La seconda giunta Geronimo parte all'insegna delle spartizioni fatte col bilancino e con la clamorosa esclusione delle donne che per Statuto dovrebbero essere rappresentate. Se il buongiorno si vede dal mattino...

In genere, il varo di una nuova amministrazione è caratterizzato dalla cosiddetta luna di miele, e dagli auguri di prammatica. Nel caso della seconda giunta Geronimo, insediatasi lunedì scorso, della luna di miele non c'è traccia e gli auguri, di cuore, andrebbero fatti ai torittesi che dovranno essere governati da una compagine tanto eterogenea ed evanescente.

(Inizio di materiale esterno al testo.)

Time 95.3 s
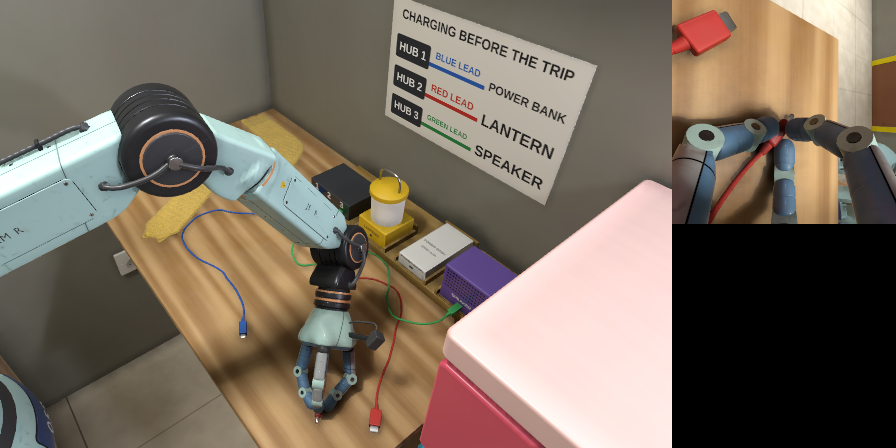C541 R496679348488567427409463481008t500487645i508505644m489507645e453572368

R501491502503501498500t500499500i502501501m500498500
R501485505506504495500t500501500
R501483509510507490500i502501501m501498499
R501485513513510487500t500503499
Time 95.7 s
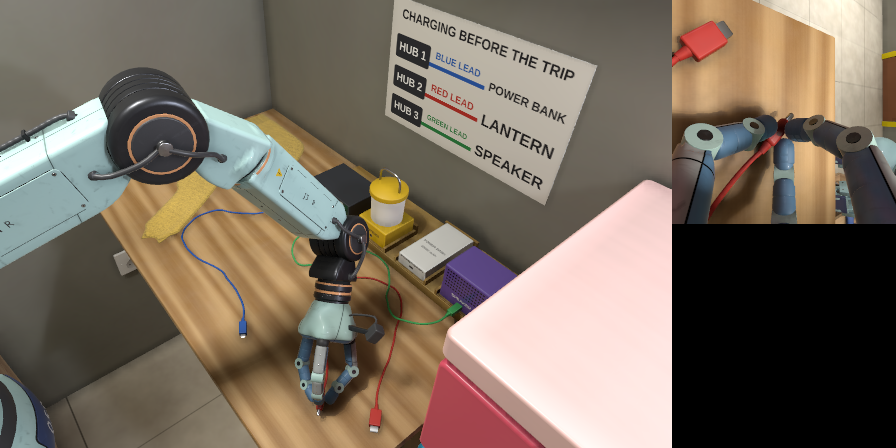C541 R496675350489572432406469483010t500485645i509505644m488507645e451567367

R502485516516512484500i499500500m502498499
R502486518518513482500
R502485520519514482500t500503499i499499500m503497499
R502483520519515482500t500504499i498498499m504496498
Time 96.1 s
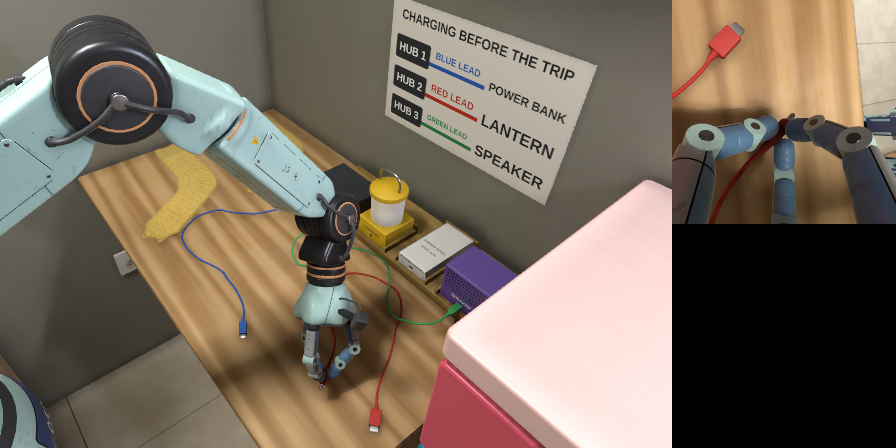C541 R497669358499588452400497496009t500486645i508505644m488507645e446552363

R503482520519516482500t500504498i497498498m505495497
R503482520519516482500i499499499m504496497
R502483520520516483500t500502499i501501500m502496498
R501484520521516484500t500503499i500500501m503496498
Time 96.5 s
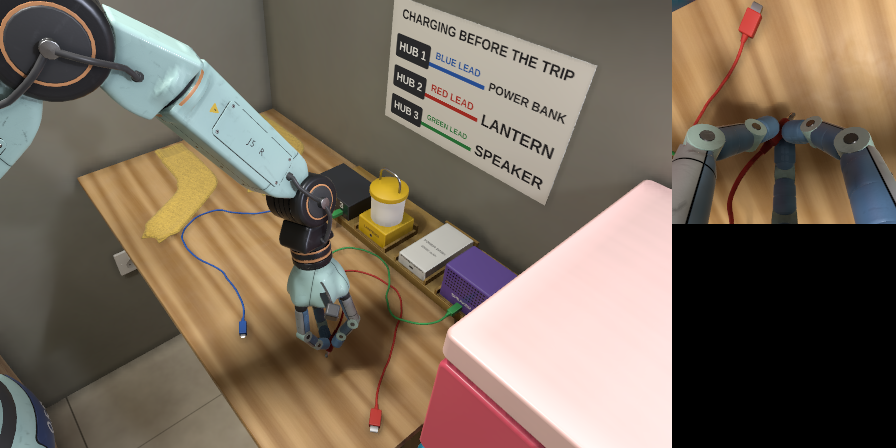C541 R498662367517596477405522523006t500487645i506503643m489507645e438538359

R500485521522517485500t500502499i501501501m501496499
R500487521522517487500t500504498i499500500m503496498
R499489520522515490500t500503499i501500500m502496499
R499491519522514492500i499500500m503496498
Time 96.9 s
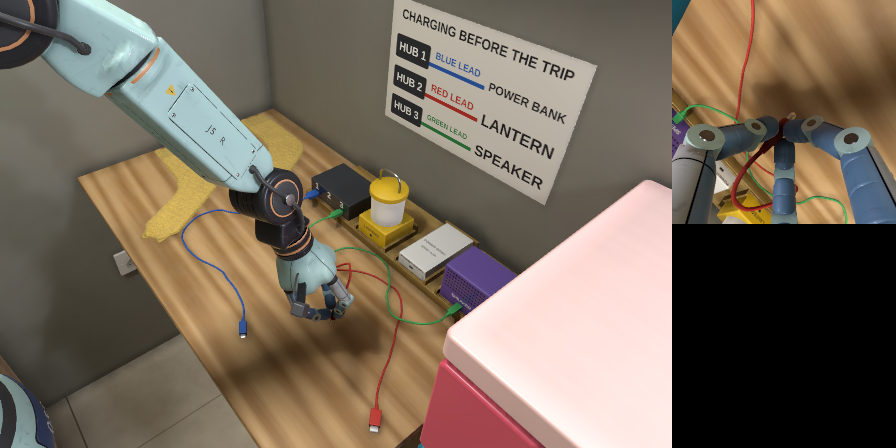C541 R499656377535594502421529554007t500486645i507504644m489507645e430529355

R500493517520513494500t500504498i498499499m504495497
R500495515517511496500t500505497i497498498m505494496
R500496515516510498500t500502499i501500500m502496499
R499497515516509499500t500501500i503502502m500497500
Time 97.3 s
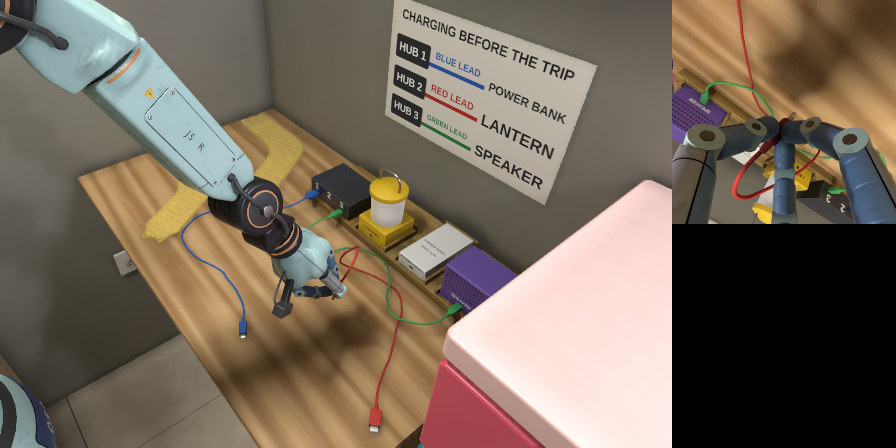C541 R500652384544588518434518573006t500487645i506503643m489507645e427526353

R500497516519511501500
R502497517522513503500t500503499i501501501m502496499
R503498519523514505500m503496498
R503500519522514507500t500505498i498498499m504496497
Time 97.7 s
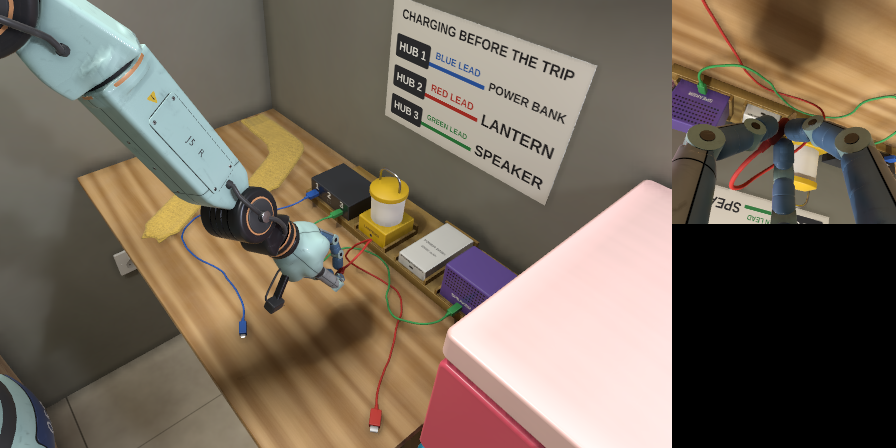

Che la formazione della giunta per la maggioranza uscita dalle urne il 6 e 7 giugno non sarebbe stata cosa semplice lo si è sempre saputo. Il cartello elettorale di Alleanza per Toritto comprendeva cinque sigle (Partito democratico, Sinistra, Italia dei valori, Unione di centro, transfughi di Alleanza Nazionale) a cui vanno aggiunti alcuni indipendenti con un forte “potere contrattuale” per via dei consensi ricevuti. Se si tengono presenti poi le aspirazioni e le aspettative, legittime o meno, dei singoli eletti il quadro si complica ulteriormente.
Per risolvere questo rompicapo si è utilizzato fino all'ultimo istante utile, (secondo la norma il Consiglio comunale deve essere convocato entro dieci giorni dalla proclamazione degli eletti e tenersi entro dieci giorni dalla convocazione. Nel nostro caso, la proclamazione è avvenuta il 9 giugno, la convocazione recava la data del 19 e il Consiglio si è tenuto il 29) segno che la “quadratura del cerchio” si è presenta sino all’ultimo assai complicata.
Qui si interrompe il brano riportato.